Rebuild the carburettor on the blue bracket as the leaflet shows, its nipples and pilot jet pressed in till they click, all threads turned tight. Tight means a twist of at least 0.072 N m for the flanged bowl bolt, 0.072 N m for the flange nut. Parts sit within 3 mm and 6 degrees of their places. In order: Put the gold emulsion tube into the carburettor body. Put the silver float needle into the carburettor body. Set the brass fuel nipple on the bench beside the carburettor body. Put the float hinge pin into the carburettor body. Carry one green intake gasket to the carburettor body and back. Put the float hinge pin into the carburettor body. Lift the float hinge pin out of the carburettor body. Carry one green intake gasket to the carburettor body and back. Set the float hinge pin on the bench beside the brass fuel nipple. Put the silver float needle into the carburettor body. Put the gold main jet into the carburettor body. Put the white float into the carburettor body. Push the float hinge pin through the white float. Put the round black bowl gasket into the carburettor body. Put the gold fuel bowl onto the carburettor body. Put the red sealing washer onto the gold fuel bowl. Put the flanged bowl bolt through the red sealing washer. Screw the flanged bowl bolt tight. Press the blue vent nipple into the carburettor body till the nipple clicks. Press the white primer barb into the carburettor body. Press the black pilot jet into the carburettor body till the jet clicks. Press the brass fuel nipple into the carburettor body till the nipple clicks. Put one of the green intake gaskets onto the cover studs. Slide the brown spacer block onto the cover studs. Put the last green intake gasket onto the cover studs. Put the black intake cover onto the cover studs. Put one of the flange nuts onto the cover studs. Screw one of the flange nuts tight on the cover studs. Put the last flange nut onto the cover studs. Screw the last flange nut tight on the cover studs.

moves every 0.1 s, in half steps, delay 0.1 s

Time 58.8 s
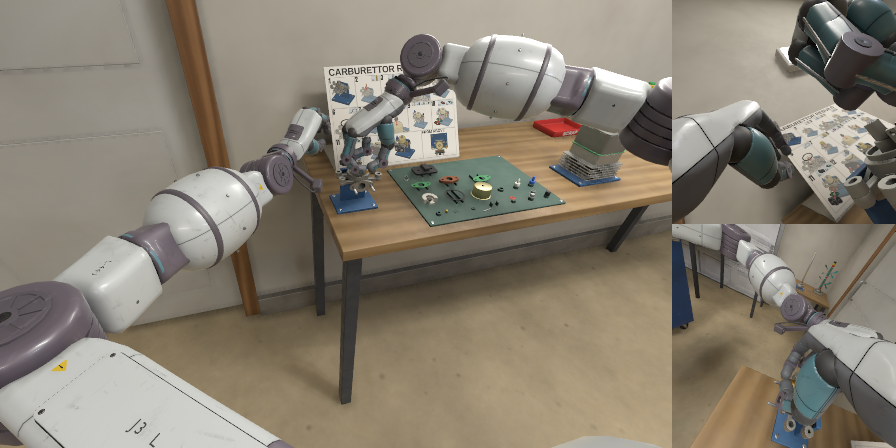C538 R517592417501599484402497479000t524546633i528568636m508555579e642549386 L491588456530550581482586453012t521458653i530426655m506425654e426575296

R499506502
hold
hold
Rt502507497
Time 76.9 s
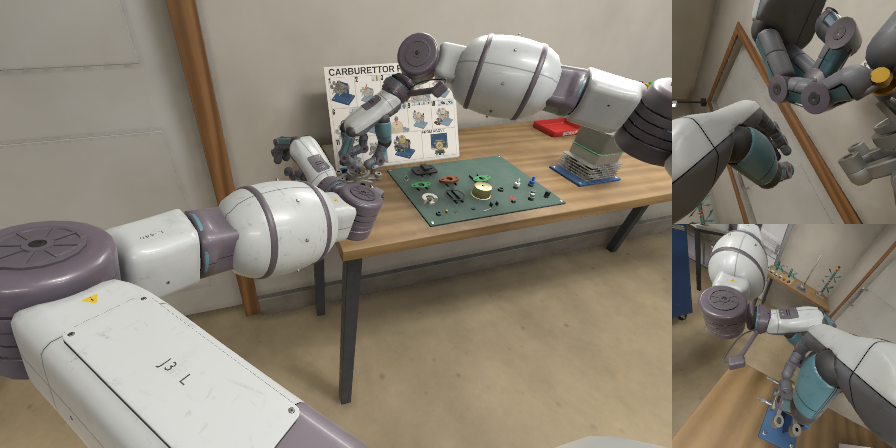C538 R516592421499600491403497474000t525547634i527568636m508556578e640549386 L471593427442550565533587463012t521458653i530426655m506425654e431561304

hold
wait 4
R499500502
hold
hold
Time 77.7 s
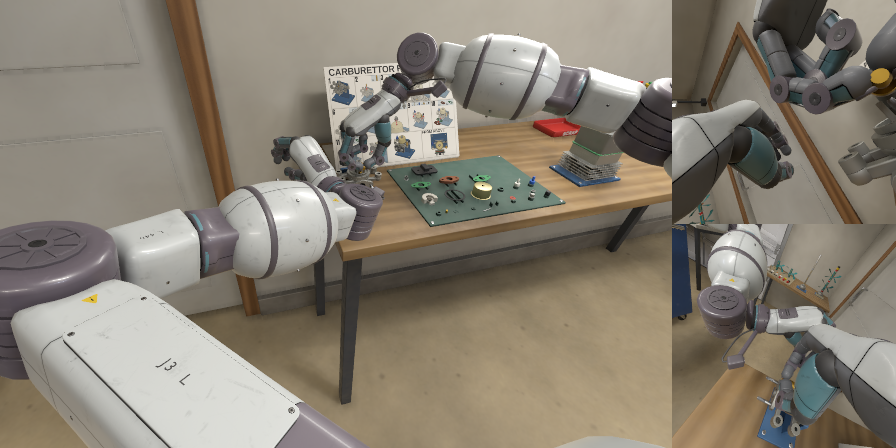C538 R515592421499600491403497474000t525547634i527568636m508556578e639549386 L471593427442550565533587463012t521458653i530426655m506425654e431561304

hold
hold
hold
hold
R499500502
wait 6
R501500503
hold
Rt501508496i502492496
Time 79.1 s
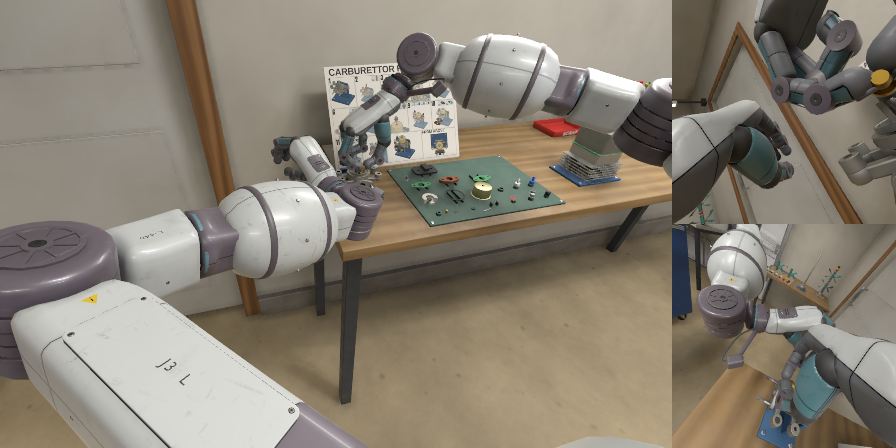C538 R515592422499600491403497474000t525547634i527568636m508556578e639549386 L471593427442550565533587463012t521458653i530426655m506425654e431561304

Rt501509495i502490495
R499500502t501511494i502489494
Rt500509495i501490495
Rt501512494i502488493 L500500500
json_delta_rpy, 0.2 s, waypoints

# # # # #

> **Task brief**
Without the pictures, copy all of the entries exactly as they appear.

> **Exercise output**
Rebuild the carburettor on the blue bracket as the leaflet shows, its nipples and pilot jet pressed in till they click, all threads turned tight. Tight means a twist of at least 0.072 N m for the flanged bowl bolt, 0.072 N m for the flange nut. Parts sit within 3 mm and 6 degrees of their places. In order: Put the gold emulsion tube into the carburettor body. Put the silver float needle into the carburettor body. Set the brass fuel nipple on the bench beside the carburettor body. Put the float hinge pin into the carburettor body. Carry one green intake gasket to the carburettor body and back. Put the float hinge pin into the carburettor body. Lift the float hinge pin out of the carburettor body. Carry one green intake gasket to the carburettor body and back. Set the float hinge pin on the bench beside the brass fuel nipple. Put the silver float needle into the carburettor body. Put the gold main jet into the carburettor body. Put the white float into the carburettor body. Push the float hinge pin through the white float. Put the round black bowl gasket into the carburettor body. Put the gold fuel bowl onto the carburettor body. Put the red sealing washer onto the gold fuel bowl. Put the flanged bowl bolt through the red sealing washer. Screw the flanged bowl bolt tight. Press the blue vent nipple into the carburettor body till the nipple clicks. Press the white primer barb into the carburettor body. Press the black pilot jet into the carburettor body till the jet clicks. Press the brass fuel nipple into the carburettor body till the nipple clicks. Put one of the green intake gaskets onto the cover studs. Slide the brown spacer block onto the cover studs. Put the last green intake gasket onto the cover studs. Put the black intake cover onto the cover studs. Put one of the flange nuts onto the cover studs. Screw one of the flange nuts tight on the cover studs. Put the last flange nut onto the cover studs. Screw the last flange nut tight on the cover studs.

moves every 0.1 s, in half steps, delay 0.1 s

Time 58.8 s
C538 R517592417501599484402497479000t524546633i528568636m508555579e642549386 L491588456530550581482586453012t521458653i530426655m506425654e426575296

R499506502
hold
hold
Rt502507497
Time 76.9 s
C538 R516592421499600491403497474000t525547634i527568636m508556578e640549386 L471593427442550565533587463012t521458653i530426655m506425654e431561304

hold
wait 4
R499500502
hold
hold
Time 77.7 s
C538 R515592421499600491403497474000t525547634i527568636m508556578e639549386 L471593427442550565533587463012t521458653i530426655m506425654e431561304

hold
hold
hold
hold
R499500502
wait 6
R501500503
hold
Rt501508496i502492496
Time 79.1 s
C538 R515592422499600491403497474000t525547634i527568636m508556578e639549386 L471593427442550565533587463012t521458653i530426655m506425654e431561304

Rt501509495i502490495
R499500502t501511494i502489494
Rt500509495i501490495
Rt501512494i502488493 L500500500
json_delta_rpy, 0.2 s, waypoints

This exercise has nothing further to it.